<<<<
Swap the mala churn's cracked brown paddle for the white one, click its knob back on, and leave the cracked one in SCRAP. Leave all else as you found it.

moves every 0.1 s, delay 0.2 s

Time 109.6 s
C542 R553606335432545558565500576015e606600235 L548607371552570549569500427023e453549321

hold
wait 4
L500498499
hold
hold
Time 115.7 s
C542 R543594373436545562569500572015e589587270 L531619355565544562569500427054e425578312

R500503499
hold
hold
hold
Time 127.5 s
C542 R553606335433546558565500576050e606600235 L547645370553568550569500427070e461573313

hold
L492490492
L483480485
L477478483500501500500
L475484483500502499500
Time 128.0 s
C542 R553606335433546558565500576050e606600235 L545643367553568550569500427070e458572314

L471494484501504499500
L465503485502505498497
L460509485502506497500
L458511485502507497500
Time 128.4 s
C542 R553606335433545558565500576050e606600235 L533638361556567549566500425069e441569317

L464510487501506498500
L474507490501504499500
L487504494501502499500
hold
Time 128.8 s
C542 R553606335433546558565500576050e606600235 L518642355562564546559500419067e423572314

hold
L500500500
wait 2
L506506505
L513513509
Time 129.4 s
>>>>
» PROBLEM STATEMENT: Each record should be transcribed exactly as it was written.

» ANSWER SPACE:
Swap the mala churn's cracked brown paddle for the white one, click its knob back on, and leave the cracked one in SCRAP. Leave all else as you found it.

moves every 0.1 s, delay 0.2 s

Time 109.6 s
C542 R553606335432545558565500576015e606600235 L548607371552570549569500427023e453549321

hold
wait 4
L500498499
hold
hold
Time 115.7 s
C542 R543594373436545562569500572015e589587270 L531619355565544562569500427054e425578312

R500503499
hold
hold
hold
Time 127.5 s
C542 R553606335433546558565500576050e606600235 L547645370553568550569500427070e461573313

hold
L492490492
L483480485
L477478483500501500500
L475484483500502499500
Time 128.0 s
C542 R553606335433546558565500576050e606600235 L545643367553568550569500427070e458572314

L471494484501504499500
L465503485502505498497
L460509485502506497500
L458511485502507497500
Time 128.4 s
C542 R553606335433545558565500576050e606600235 L533638361556567549566500425069e441569317

L464510487501506498500
L474507490501504499500
L487504494501502499500
hold
Time 128.8 s
C542 R553606335433546558565500576050e606600235 L518642355562564546559500419067e423572314

hold
L500500500
wait 2
L506506505
L513513509
Time 129.4 s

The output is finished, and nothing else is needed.